Cibler les indécis et les abstentionnistes
C'est aussi le cas de la 4e circonscription de Seine-Maritime, où s'est rendue Nolwenn. Le candidat du RN, Guillaume Pennelle, y est arrivé en tête au premier tour avec 39,1 % des voix, devant la députée sortante du NFP, Alma Dufour (32,6 %), et le candidat Ensemble, Laurent Bonnaterre (24,7 %), qui s'est désisté en vue du second tour.
"On a d'abord fait du porte-à-porte dans Le Grand-Quevilly et ensuite on est allé à la sortie de l'usine Renault à Cléon, décrit Nolwenn. En discutant avec les gens, on se rend compte que beaucoup de personnes votent pour un candidat sans connaître les programmes et que beaucoup d'autres ne mesurent pas l'enjeu de ces élections et estiment que le résultat ne changera rien pour elles."
Il s'agit alors de bien identifier les profils rencontrés. Dans cette course contre la montre que sont ces élections législatives anticipées, chaque minute compte. Inutile de s'attarder avec un électeur du RN convaincu et sûr de son vote. Ces militants ciblent d'abord les indécis et les abstentionnistes.
Parviendront-ils à faire basculer ces circonscriptions pour empêcher le Rassemblement national de l'emporter dimanche soir ? À défaut d'avoir des certitudes, Nolwenn et ses camarades comptent bien jeter toutes leurs forces dans la bataille pour n'avoir aucun regret, vendredi soir, à 23 h 59, lorsque la campagne s'achèvera.

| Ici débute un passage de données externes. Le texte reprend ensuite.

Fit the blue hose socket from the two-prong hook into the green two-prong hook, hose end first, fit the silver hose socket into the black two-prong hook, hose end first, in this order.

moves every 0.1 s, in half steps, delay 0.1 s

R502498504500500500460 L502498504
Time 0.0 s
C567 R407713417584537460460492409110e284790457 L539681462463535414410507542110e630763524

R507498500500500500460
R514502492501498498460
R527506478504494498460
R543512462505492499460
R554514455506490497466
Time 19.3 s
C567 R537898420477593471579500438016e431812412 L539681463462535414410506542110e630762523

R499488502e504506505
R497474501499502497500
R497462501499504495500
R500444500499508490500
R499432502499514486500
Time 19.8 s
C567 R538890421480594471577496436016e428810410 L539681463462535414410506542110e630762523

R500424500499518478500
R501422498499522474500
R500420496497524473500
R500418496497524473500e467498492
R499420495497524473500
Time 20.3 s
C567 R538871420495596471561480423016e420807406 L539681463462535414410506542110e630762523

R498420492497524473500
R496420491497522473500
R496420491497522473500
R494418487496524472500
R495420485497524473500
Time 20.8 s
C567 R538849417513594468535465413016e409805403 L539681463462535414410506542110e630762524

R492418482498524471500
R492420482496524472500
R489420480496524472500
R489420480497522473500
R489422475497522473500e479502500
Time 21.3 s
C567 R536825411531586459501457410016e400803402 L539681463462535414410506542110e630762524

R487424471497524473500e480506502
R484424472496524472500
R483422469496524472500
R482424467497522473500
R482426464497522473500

D'autant que les premières projections en sièges effectuées après la clôture des candidatures pour le second tour et publiées mercredi 3 juillet par Harris Interactive ont de quoi leur donner de l'espoir. Celles-ci donnent entre 190 et 220 députés au Rassemblement national et entre 159 et 183 députés au Nouveau Front populaire.